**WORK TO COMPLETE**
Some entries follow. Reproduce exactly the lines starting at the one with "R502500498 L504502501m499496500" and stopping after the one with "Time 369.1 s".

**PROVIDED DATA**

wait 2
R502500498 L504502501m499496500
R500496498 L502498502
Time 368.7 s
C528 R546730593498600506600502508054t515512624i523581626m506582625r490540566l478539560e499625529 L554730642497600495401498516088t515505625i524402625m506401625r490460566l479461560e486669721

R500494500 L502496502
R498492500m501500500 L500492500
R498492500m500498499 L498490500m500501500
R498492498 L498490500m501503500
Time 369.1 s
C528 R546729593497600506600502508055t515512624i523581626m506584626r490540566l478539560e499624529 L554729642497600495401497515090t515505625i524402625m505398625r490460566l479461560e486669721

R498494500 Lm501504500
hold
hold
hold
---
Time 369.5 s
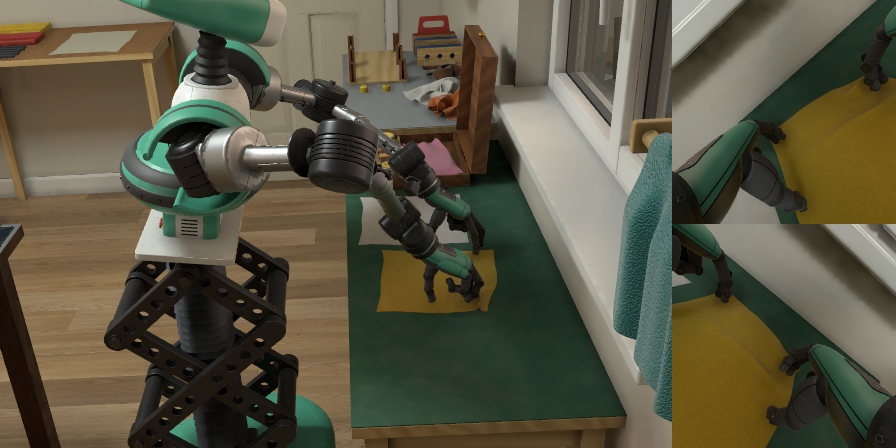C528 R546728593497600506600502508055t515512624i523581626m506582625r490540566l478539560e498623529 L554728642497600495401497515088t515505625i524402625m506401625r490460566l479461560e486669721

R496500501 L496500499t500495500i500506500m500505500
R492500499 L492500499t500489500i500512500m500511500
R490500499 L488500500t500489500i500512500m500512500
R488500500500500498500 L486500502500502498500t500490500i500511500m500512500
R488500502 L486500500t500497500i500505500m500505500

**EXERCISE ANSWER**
R502500498 L504502501m499496500
R500496498 L502498502
Time 368.7 s
C528 R546730593498600506600502508054t515512624i523581626m506582625r490540566l478539560e499625529 L554730642497600495401498516088t515505625i524402625m506401625r490460566l479461560e486669721

R500494500 L502496502
R498492500m501500500 L500492500
R498492500m500498499 L498490500m500501500
R498492498 L498490500m501503500
Time 369.1 s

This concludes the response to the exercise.